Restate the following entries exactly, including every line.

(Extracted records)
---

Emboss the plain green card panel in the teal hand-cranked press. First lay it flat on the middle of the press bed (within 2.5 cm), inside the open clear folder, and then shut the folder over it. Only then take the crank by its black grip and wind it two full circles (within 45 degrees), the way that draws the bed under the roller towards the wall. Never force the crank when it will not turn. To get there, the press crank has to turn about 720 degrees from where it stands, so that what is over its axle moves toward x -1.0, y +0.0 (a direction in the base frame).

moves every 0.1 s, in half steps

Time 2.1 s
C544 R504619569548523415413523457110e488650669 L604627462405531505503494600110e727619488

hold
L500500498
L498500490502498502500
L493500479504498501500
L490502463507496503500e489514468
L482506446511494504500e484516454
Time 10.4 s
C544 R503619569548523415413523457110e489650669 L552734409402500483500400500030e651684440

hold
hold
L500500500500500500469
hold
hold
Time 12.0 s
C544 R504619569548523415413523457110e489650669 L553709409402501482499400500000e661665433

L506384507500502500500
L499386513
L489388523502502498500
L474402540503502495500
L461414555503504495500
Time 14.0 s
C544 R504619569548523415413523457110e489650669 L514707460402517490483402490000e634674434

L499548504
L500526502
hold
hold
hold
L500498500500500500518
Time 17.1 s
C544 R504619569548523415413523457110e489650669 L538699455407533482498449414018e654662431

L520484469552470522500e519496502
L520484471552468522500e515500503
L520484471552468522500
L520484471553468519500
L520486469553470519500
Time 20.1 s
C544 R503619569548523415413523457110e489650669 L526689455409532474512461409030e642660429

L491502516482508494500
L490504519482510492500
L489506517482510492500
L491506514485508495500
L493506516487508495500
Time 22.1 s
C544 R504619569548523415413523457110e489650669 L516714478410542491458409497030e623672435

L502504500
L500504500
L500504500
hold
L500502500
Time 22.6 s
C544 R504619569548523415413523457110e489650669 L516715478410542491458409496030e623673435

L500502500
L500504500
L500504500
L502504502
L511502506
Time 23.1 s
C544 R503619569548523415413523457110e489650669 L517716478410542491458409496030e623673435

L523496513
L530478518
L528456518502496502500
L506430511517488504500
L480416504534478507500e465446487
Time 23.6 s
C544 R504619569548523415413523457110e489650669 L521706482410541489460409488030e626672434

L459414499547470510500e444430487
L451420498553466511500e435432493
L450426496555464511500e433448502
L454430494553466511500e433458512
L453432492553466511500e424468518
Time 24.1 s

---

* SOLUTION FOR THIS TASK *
Emboss the plain green card panel in the teal hand-cranked press. First lay it flat on the middle of the press bed (within 2.5 cm), inside the open clear folder, and then shut the folder over it. Only then take the crank by its black grip and wind it two full circles (within 45 degrees), the way that draws the bed under the roller towards the wall. Never force the crank when it will not turn. To get there, the press crank has to turn about 720 degrees from where it stands, so that what is over its axle moves toward x -1.0, y +0.0 (a direction in the base frame).

moves every 0.1 s, in half steps

Time 2.1 s
C544 R504619569548523415413523457110e488650669 L604627462405531505503494600110e727619488

hold
L500500498
L498500490502498502500
L493500479504498501500
L490502463507496503500e489514468
L482506446511494504500e484516454
Time 10.4 s
C544 R503619569548523415413523457110e489650669 L552734409402500483500400500030e651684440

hold
hold
L500500500500500500469
hold
hold
Time 12.0 s
C544 R504619569548523415413523457110e489650669 L553709409402501482499400500000e661665433

L506384507500502500500
L499386513
L489388523502502498500
L474402540503502495500
L461414555503504495500
Time 14.0 s
C544 R504619569548523415413523457110e489650669 L514707460402517490483402490000e634674434

L499548504
L500526502
hold
hold
hold
L500498500500500500518
Time 17.1 s
C544 R504619569548523415413523457110e489650669 L538699455407533482498449414018e654662431

L520484469552470522500e519496502
L520484471552468522500e515500503
L520484471552468522500
L520484471553468519500
L520486469553470519500
Time 20.1 s
C544 R503619569548523415413523457110e489650669 L526689455409532474512461409030e642660429

L491502516482508494500
L490504519482510492500
L489506517482510492500
L491506514485508495500
L493506516487508495500
Time 22.1 s
C544 R504619569548523415413523457110e489650669 L516714478410542491458409497030e623672435

L502504500
L500504500
L500504500
hold
L500502500
Time 22.6 s
C544 R504619569548523415413523457110e489650669 L516715478410542491458409496030e623673435

L500502500
L500504500
L500504500
L502504502
L511502506
Time 23.1 s
C544 R503619569548523415413523457110e489650669 L517716478410542491458409496030e623673435

L523496513
L530478518
L528456518502496502500
L506430511517488504500
L480416504534478507500e465446487
Time 23.6 s
C544 R504619569548523415413523457110e489650669 L521706482410541489460409488030e626672434

L459414499547470510500e444430487
L451420498553466511500e435432493
L450426496555464511500e433448502
L454430494553466511500e433458512
L453432492553466511500e424468518
Time 24.1 s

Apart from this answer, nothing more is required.